Joey Terenzi Honoring Late Friend Michael Farrell During Senior Season

PHOTO BY MYLES TINTLE


There might not have been a better candidate in recent Manhasset (N.Y.) history to wear the cherished No. 32 jersey than Joey Terenzi.

The number is annually awarded to the program’s top senior midfielder in memory of Johnny Driscoll, a former All-American who went on to play at the University of Virginia. Driscoll died in 2002 after a six-year battle with brain cancer.

Terenzi ticks all the boxes and even mirrors Driscoll’s collegiate path by choosing the Cavaliers early in his junior season.

But Terenzi, who has a great understanding of Manhasset’s rich tradition, had a different number in mind when he met head coach Keith Cromwell ahead of the 2022 season.

Terenzi asked to wear No. 4, honoring his friend and former teammate Michael Farrell, who was among five killed in a head-on collision in the Hamptons last summer.

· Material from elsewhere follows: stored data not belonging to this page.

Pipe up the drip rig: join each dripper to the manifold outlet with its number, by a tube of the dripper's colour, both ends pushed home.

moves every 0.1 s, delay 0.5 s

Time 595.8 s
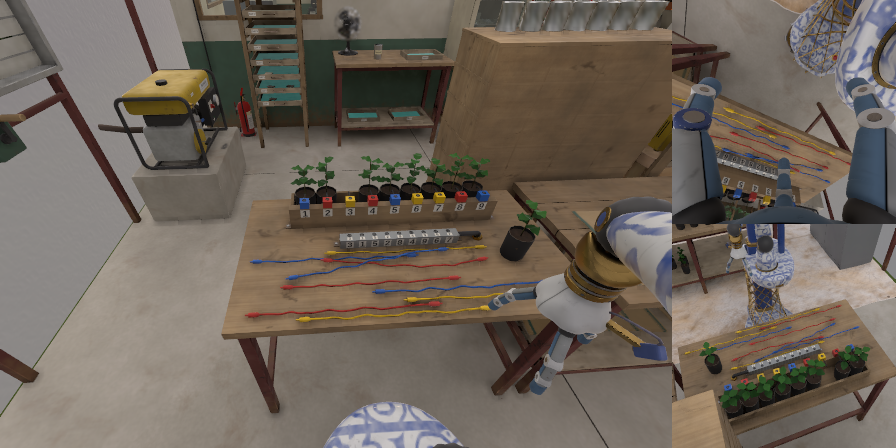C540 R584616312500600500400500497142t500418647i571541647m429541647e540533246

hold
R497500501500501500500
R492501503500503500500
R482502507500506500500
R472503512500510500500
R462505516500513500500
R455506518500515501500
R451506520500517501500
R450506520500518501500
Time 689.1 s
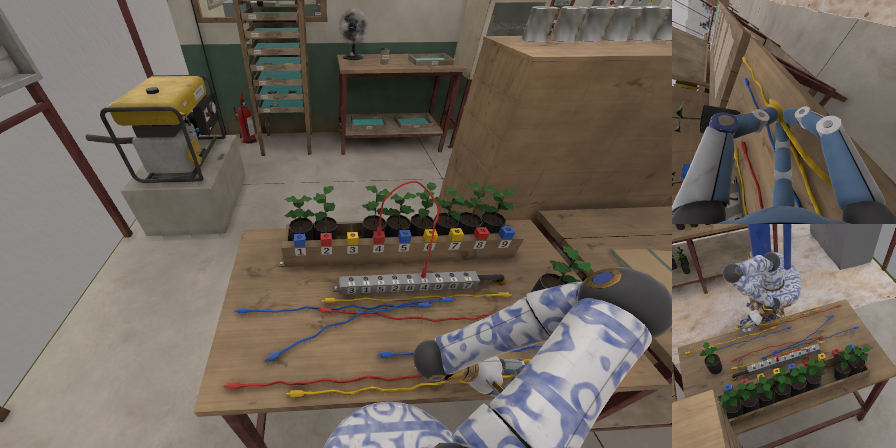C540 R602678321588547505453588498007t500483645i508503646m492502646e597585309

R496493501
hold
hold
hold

Farrell, his older brother James, as well as Ryan Kiess, who all died in the accident, were all former Manhasset lacrosse players.

The news of the fatal crash, in which a man who was reportedly driving more than 100 mph left his lane and slammed into the Uber the Farrell brothers, Kiess, as well as Brianna Maglo, a former Garden City lacrosse player who was critically injured, were passengers, rocked the Manhasset community.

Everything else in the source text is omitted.